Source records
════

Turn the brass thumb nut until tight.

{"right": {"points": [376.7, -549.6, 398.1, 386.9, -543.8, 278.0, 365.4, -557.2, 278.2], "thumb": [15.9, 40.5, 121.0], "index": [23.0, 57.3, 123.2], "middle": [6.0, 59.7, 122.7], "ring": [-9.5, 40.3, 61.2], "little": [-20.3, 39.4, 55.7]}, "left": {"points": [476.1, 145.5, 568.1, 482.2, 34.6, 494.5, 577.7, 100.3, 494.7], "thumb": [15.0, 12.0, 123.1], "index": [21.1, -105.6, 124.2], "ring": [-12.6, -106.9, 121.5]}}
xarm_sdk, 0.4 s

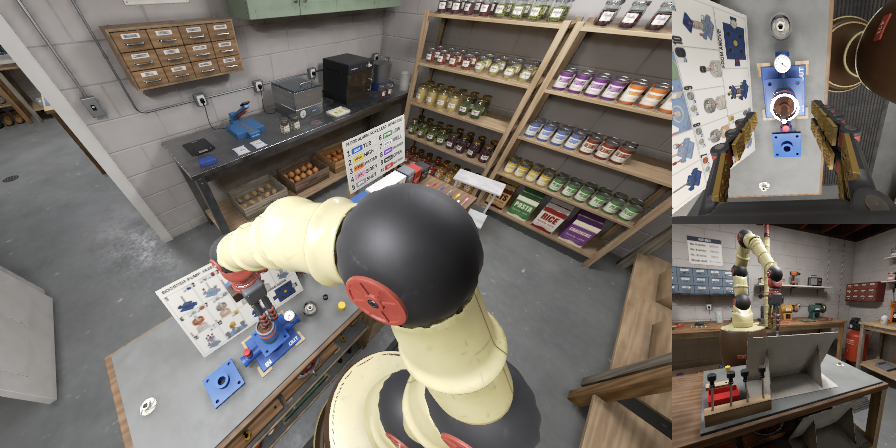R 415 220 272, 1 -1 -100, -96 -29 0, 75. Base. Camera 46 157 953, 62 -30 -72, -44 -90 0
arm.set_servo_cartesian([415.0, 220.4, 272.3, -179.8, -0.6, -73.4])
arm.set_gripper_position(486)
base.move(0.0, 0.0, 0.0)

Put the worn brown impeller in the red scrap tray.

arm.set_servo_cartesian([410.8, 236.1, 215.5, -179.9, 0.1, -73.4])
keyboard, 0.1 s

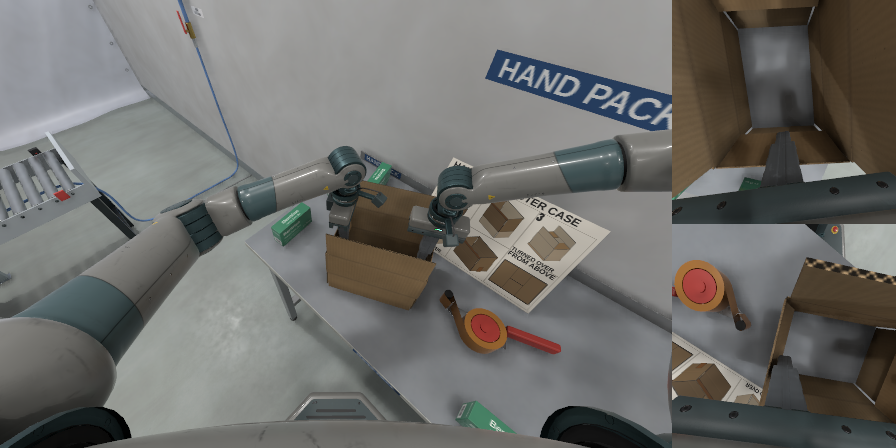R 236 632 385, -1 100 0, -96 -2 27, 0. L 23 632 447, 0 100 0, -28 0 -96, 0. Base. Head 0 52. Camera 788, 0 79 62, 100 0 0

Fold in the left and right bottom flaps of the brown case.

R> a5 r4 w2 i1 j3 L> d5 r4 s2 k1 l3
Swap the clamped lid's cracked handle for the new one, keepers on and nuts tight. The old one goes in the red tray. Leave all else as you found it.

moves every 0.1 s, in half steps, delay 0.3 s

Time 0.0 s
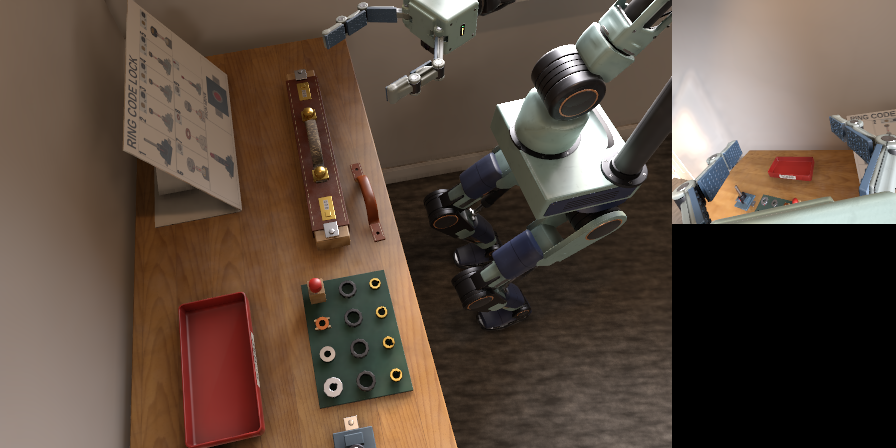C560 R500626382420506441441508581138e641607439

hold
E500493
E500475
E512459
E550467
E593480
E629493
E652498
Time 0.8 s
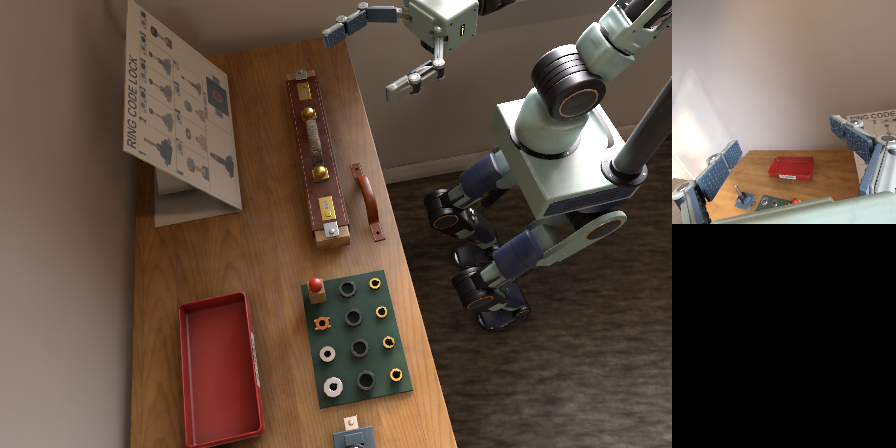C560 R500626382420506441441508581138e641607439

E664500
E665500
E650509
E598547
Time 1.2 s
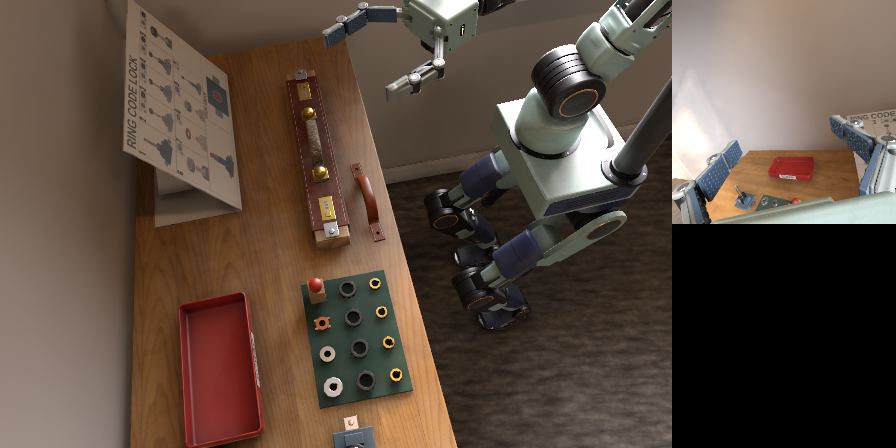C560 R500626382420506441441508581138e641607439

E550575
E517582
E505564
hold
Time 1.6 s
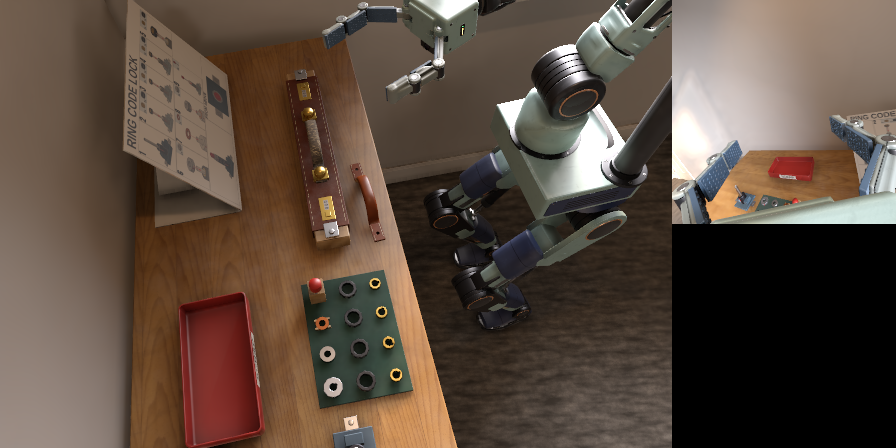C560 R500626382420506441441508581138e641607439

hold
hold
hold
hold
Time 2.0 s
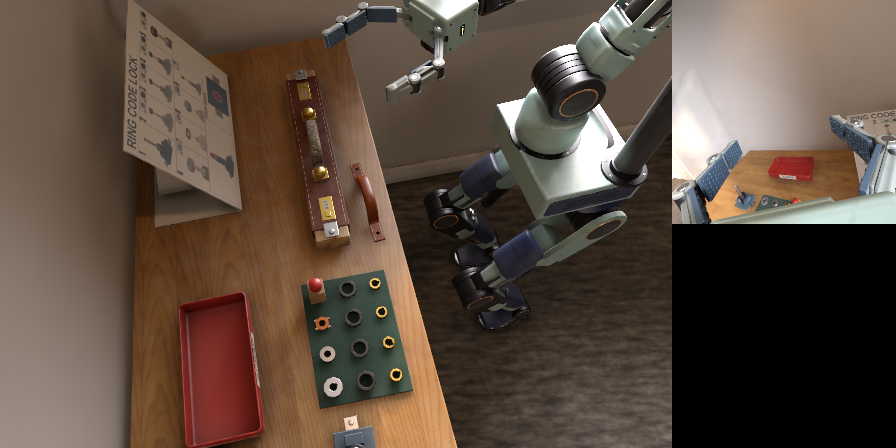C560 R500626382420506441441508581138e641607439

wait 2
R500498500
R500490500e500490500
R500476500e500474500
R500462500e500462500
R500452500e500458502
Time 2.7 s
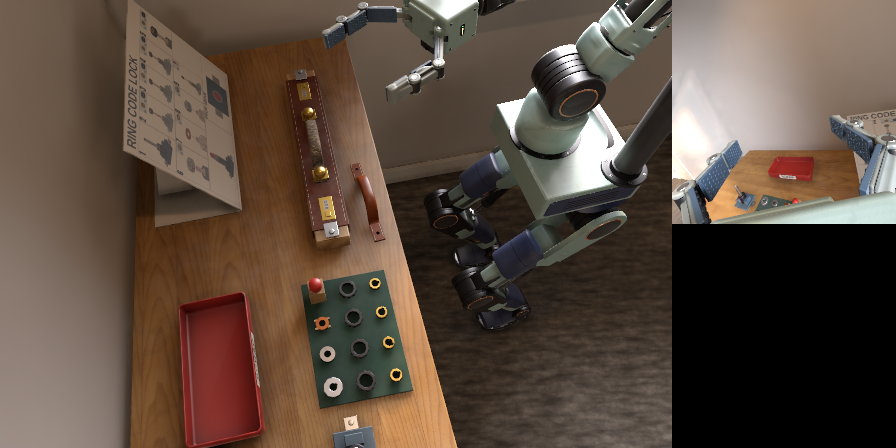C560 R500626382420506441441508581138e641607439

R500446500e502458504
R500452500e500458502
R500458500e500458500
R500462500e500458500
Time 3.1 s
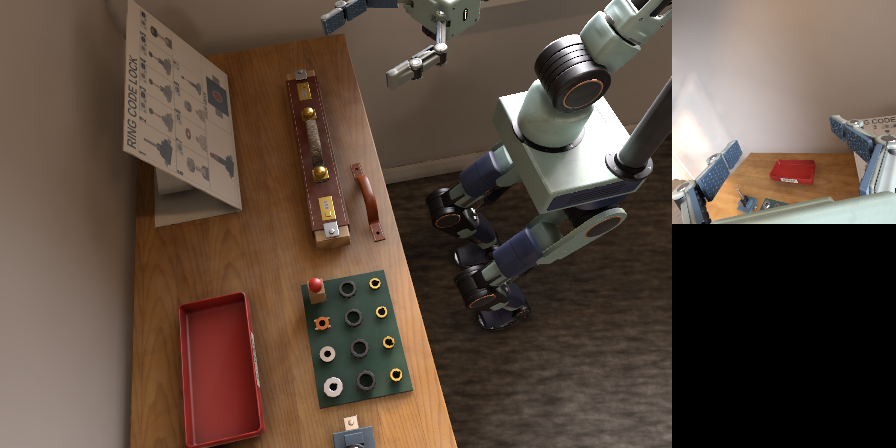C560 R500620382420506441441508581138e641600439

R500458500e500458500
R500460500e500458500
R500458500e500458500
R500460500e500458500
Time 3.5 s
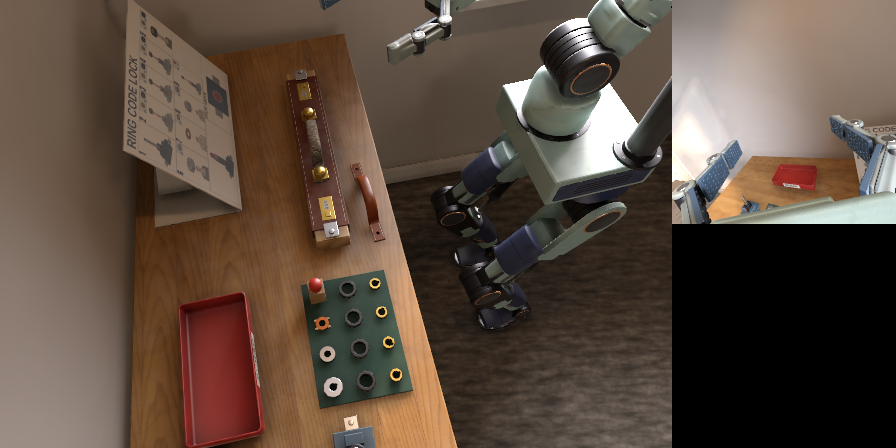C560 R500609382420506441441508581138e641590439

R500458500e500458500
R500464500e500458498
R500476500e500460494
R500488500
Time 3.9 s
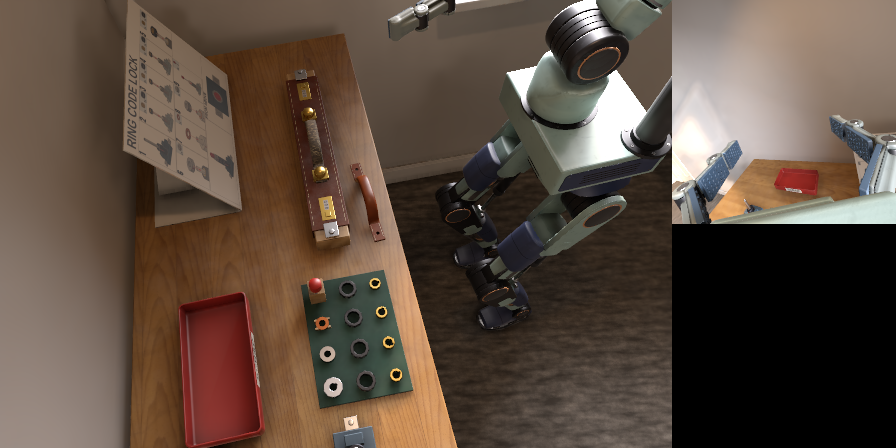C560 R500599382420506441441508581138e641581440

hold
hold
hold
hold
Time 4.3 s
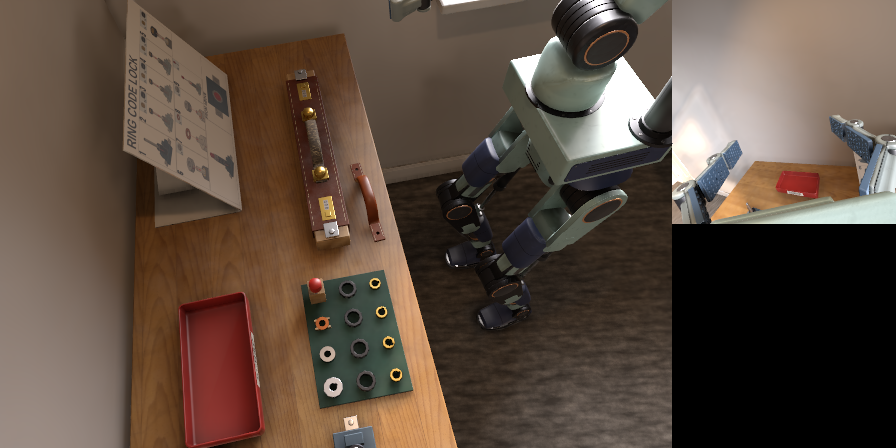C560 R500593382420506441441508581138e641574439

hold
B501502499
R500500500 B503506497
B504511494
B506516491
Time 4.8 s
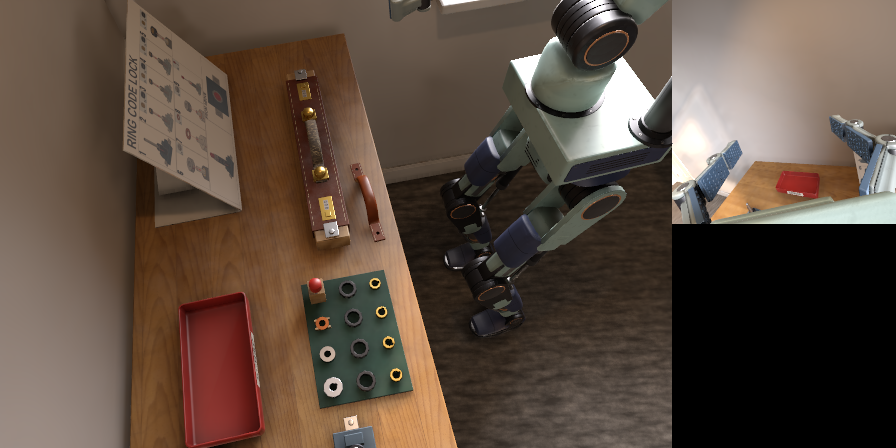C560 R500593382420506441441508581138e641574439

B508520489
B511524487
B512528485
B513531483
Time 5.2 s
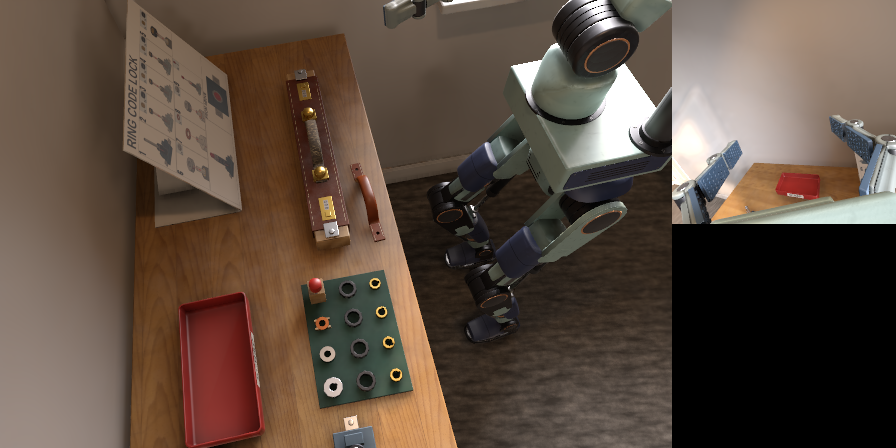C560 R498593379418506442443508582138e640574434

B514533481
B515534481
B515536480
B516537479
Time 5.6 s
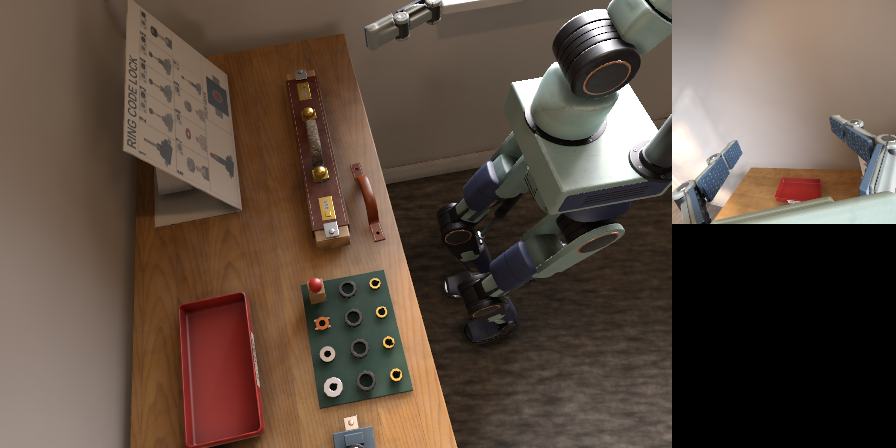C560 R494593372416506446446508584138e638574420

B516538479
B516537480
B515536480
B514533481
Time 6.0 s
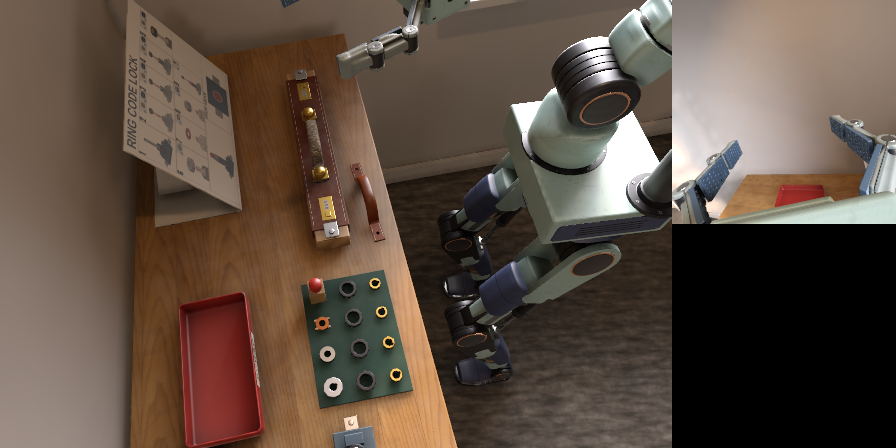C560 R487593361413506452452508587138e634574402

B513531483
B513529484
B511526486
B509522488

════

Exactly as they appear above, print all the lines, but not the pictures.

Turn the brass thumb nut until tight.

{"right": {"points": [376.7, -549.6, 398.1, 386.9, -543.8, 278.0, 365.4, -557.2, 278.2], "thumb": [15.9, 40.5, 121.0], "index": [23.0, 57.3, 123.2], "middle": [6.0, 59.7, 122.7], "ring": [-9.5, 40.3, 61.2], "little": [-20.3, 39.4, 55.7]}, "left": {"points": [476.1, 145.5, 568.1, 482.2, 34.6, 494.5, 577.7, 100.3, 494.7], "thumb": [15.0, 12.0, 123.1], "index": [21.1, -105.6, 124.2], "ring": [-12.6, -106.9, 121.5]}}
xarm_sdk, 0.4 s

R 415 220 272, 1 -1 -100, -96 -29 0, 75. Base. Camera 46 157 953, 62 -30 -72, -44 -90 0
arm.set_servo_cartesian([415.0, 220.4, 272.3, -179.8, -0.6, -73.4])
arm.set_gripper_position(486)
base.move(0.0, 0.0, 0.0)

Put the worn brown impeller in the red scrap tray.

arm.set_servo_cartesian([410.8, 236.1, 215.5, -179.9, 0.1, -73.4])
keyboard, 0.1 s

R 236 632 385, -1 100 0, -96 -2 27, 0. L 23 632 447, 0 100 0, -28 0 -96, 0. Base. Head 0 52. Camera 788, 0 79 62, 100 0 0

Fold in the left and right bottom flaps of the brown case.

R> a5 r4 w2 i1 j3 L> d5 r4 s2 k1 l3
Swap the clamped lid's cracked handle for the new one, keepers on and nuts tight. The old one goes in the red tray. Leave all else as you found it.

moves every 0.1 s, in half steps, delay 0.3 s

Time 0.0 s
C560 R500626382420506441441508581138e641607439

hold
E500493
E500475
E512459
E550467
E593480
E629493
E652498
Time 0.8 s
C560 R500626382420506441441508581138e641607439

E664500
E665500
E650509
E598547
Time 1.2 s
C560 R500626382420506441441508581138e641607439

E550575
E517582
E505564
hold
Time 1.6 s
C560 R500626382420506441441508581138e641607439

hold
hold
hold
hold
Time 2.0 s
C560 R500626382420506441441508581138e641607439

wait 2
R500498500
R500490500e500490500
R500476500e500474500
R500462500e500462500
R500452500e500458502
Time 2.7 s
C560 R500626382420506441441508581138e641607439

R500446500e502458504
R500452500e500458502
R500458500e500458500
R500462500e500458500
Time 3.1 s
C560 R500620382420506441441508581138e641600439

R500458500e500458500
R500460500e500458500
R500458500e500458500
R500460500e500458500
Time 3.5 s
C560 R500609382420506441441508581138e641590439

R500458500e500458500
R500464500e500458498
R500476500e500460494
R500488500
Time 3.9 s
C560 R500599382420506441441508581138e641581440

hold
hold
hold
hold
Time 4.3 s
C560 R500593382420506441441508581138e641574439

hold
B501502499
R500500500 B503506497
B504511494
B506516491
Time 4.8 s
C560 R500593382420506441441508581138e641574439

B508520489
B511524487
B512528485
B513531483
Time 5.2 s
C560 R498593379418506442443508582138e640574434

B514533481
B515534481
B515536480
B516537479
Time 5.6 s
C560 R494593372416506446446508584138e638574420

B516538479
B516537480
B515536480
B514533481
Time 6.0 s
C560 R487593361413506452452508587138e634574402

B513531483
B513529484
B511526486
B509522488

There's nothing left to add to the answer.